After the explosive title, I was pleased and rather surprised to find that the second sentence of the article presents a very rational follow-up:

“The study, led by Dr. Scott Frank, a professor of epidemiology and biostatistics at Case Western Reserve University, doesn’t suggest that texting leads to sex; it just points out that there is a relationship between the two.”

Despite this important point, I was still upset by the extent to which The Atlantic relied upon sensationalism to draw reader attention.  Let’s compare the title of this article with the original article available at the Associated Press.  This article is titled “Texting Teens: Sex and Drug Use More Common in Hyper-Texting Teens.” Redundancies aside, I much prefer this title, which acknowledges the correlational, not causal, nature of data.  Not all hyper-texting teens are having more sex and doing more drugs, and I am willing to bet that excessive texting isn’t single-handedly causing the trend of risky behavior (Whether or not texts are being used to initiate sexual behavior or organizing drug deals is another question altogether.)

I think the Huffington Post does a fair job of expanding on the headline, especially in this quote:

The study concludes that a significant number of teens are very susceptible to peer pressure and also have permissive or absent parents, said Dr. Scott Frank, the study’s lead author.

“If parents are monitoring their kids’ texting and social networking, they’re probably monitoring other activities as well,” said Frank, an associate professor of epidemiology and biostatistics at Case Western Reserve University School of Medicine.

Nonetheless, by framing the article in terms of texting, the author capitalizes on parents’ fears and misunderstandings when it comes to digital technology.  I am willing to guess that this was a fault of the study as well, although I was not in attendance to see it presented.  The study doesn’t ask whether or not teens are having MORE sex or abusing MORE drugs now that texting and online social networking are widespread, and it certainly does not test whether technology use is causing deviant behavior.  But by focusing on texting, both in the title and throughout the body of the work, the articles online (and again, I assume the original study) highlights texting as being the most important finding, as opposed to just one behavior in a set of associated behaviors.

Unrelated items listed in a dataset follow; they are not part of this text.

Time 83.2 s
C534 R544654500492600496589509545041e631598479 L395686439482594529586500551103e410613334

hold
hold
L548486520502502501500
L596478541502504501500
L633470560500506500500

Let’s take a look at a couple of other headlines:

BBC News- Texting ‘health risk’ for teenagers

Which includes what I can only hope is a misquote:

Dr Frank said: “The startling results of this study suggest that when left unchecked texting and other widely popular methods of staying connected can have dangerous health effects on teenagers.”(emphasis mine)

Since it undoubtedly suggests causality.  And one more:

New York Times- Behavior: Too Much Texting is Linked to Other Problems

At the Children’s Digital Media Center @ Los Angeles, our aim is to study the ways that children, teens, and emerging adults (that is, college-age young adults) interact with digital media and the potential implications of this interaction for development.  Whether one is approaching new media/technology research from a psychological perspective, an epidemiological perspective, a media studies perspective, or any number of other possibilities, it is important to consider the way that technology factors into greater cultural and social changes.  This is especially important in studies like this one, that address such heated topics with very widespread interest.  When a study will be translated into a popular article, which will then be translated into a 140 character tweet, almost all of the original context is obliterated.  In this case, the original context– parental practices, social interaction among teenagers, other risk factors– is the most important finding of the study.  That is a very unfortunate transformation indeed.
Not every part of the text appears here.